Sempat bikin gempar Korea Selatan seperti film Vina yang menggeparkan Indonesia, “Silenced” adalah film drama tentang pelecehan seksual yang terinspirasi dari kisah nyata. “Silenced” dibintangi oleh aktor Korea Selatan populer, Gong Yoo sebagai guru Bernama Kang In-ho. Mulai mengajar di sekolah khusus pelajar tuna rungu di Gwangju, ia mulai menyadari bahwa beberapa siswa mengalami pelecehan seksual oleh staf sekolah namun tak bisa mengadu karena bisu.

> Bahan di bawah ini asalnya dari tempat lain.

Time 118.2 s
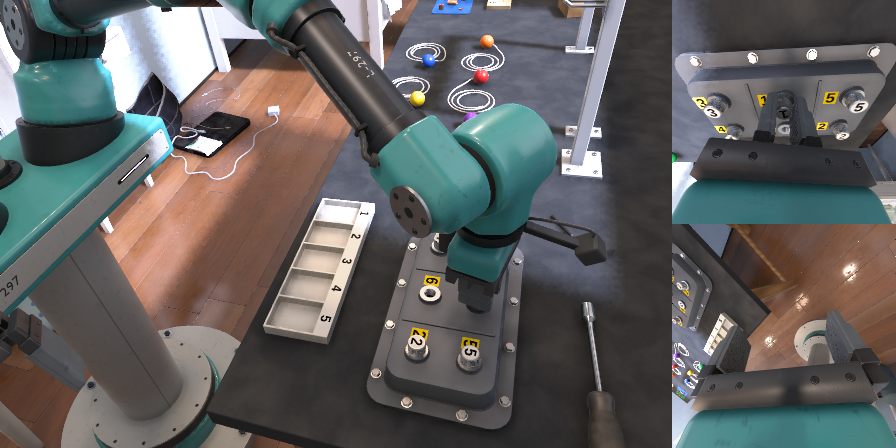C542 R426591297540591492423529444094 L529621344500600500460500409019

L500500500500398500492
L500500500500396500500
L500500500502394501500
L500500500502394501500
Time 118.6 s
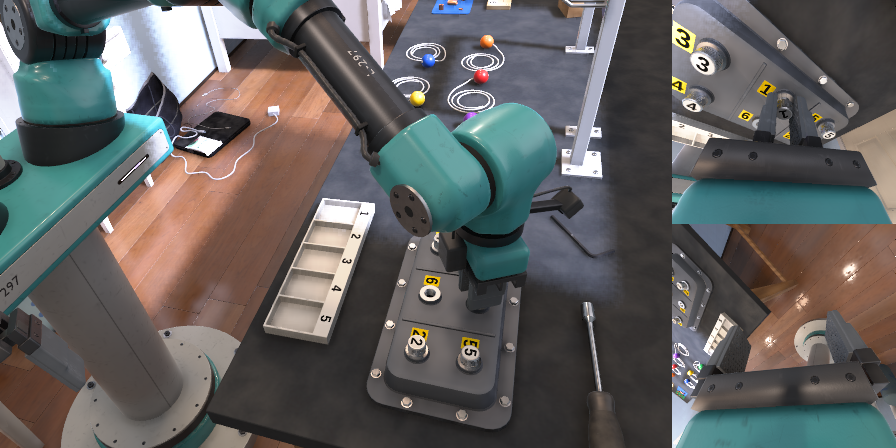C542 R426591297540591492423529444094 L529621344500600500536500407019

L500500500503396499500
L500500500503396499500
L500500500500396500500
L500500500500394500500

Dalam “Silenced” teror dan horor yang dialami setiap anak di bawah umur memiliki presentasi yang mengerikan meskipun tanpa menunjukan adegan pelecehan seksual sama sekali. Ini menjadi salah satu film tentang kasus pelecehan seksual yang sulit untuk ditonton meskipun sama sekali tidak mengandung kebrutalan visual meskipun ada korban jiwa juga seperti film Vina. Sama juga seperti film Vina, “Silenced” membuat kasus pelecehan pada siswa-siswa tuna rungu dan tuna wicara di Gwangju pada 2000an diangkat lagi ke pengedalian Korea Selatan.